From 7e3b041bb87ec1065060088c98b94629a7fc0e65 Mon Sep 17 00:00:00 2001
From: Khoroshevskyi <sasha99250@gmail.com>
Date: Fri, 21 Jun 2024 14:00:37 -0400
Subject: [PATCH] sample add fix

---
 pepdbagent/db_utils.py        |  2 +-
 pepdbagent/modules/project.py | 11 ++++----
 pepdbagent/modules/sample.py  | 51 +++++++++++++++++++----------------
 pepdbagent/utils.py           |  5 ++++
 tests/test_pepagent.py        |  8 +++---
 5 files changed, 43 insertions(+), 34 deletions(-)

diff --git a/pepdbagent/db_utils.py b/pepdbagent/db_utils.py
index 7dc7a3a..fd5c7cd 100644
--- a/pepdbagent/db_utils.py
+++ b/pepdbagent/db_utils.py
@@ -139,7 +139,7 @@ class Samples(Base):
     sample_name: Mapped[Optional[str]] = mapped_column()

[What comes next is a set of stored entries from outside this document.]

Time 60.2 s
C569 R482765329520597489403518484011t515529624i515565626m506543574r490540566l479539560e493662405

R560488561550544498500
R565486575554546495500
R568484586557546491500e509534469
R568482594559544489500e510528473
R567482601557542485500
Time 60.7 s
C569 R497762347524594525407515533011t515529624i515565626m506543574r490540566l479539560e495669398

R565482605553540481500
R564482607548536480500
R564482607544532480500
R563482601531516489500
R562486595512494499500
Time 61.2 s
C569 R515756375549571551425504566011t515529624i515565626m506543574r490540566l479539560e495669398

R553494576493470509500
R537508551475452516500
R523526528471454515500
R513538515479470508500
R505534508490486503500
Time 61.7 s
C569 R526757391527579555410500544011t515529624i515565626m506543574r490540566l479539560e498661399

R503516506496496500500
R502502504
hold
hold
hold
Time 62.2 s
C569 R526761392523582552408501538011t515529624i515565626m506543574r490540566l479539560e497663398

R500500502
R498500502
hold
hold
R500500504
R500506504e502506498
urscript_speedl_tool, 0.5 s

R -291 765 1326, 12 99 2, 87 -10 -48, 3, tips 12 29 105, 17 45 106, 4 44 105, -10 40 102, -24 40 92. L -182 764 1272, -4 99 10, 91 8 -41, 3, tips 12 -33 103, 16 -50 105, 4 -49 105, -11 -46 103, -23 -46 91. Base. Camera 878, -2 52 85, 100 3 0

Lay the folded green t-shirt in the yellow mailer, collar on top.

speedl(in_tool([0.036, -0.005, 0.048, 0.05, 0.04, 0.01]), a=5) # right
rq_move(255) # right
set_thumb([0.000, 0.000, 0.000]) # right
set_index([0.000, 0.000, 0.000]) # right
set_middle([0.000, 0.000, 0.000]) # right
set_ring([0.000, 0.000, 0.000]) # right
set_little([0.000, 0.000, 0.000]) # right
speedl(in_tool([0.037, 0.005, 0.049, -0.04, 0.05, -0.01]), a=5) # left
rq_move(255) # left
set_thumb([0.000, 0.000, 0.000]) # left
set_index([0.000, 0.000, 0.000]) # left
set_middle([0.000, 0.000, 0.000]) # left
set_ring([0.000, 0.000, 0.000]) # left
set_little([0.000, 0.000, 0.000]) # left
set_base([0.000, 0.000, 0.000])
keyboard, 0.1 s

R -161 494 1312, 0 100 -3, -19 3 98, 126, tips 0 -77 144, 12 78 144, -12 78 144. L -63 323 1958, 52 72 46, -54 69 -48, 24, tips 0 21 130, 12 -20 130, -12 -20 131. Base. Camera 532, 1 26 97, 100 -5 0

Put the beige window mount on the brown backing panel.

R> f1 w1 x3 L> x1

     guid: Mapped[Optional[str]] = mapped_column(nullable=False, unique=True)
 
-    parent_guid: Mapped[Optional[int]] = mapped_column(
+    parent_guid: Mapped[Optional[str]] = mapped_column(
         ForeignKey("samples.guid", ondelete="CASCADE"),
         nullable=True,
         doc="Parent sample id. Used to create a hierarchy of samples.",
diff --git a/pepdbagent/modules/project.py b/pepdbagent/modules/project.py
index 1675068..c9697f8 100644
--- a/pepdbagent/modules/project.py
+++ b/pepdbagent/modules/project.py
@@ -2,7 +2,6 @@
 import json
 import logging
 from typing import Union, List, NoReturn, Dict
-import uuid
 
 import peppy
 from sqlalchemy import and_, delete, select
@@ -36,7 +35,7 @@
     SampleTableUpdateError,
 )
 from pepdbagent.models import UpdateItems, UpdateModel, ProjectDict
-from pepdbagent.utils import create_digest, registry_path_converter, order_samples
+from pepdbagent.utils import create_digest, registry_path_converter, order_samples, generate_guid
 
 
 _LOGGER = logging.getLogger(PKG_NAME)
@@ -547,7 +546,7 @@ def update(
                             f"Please provide it to update samples, or use overwrite method."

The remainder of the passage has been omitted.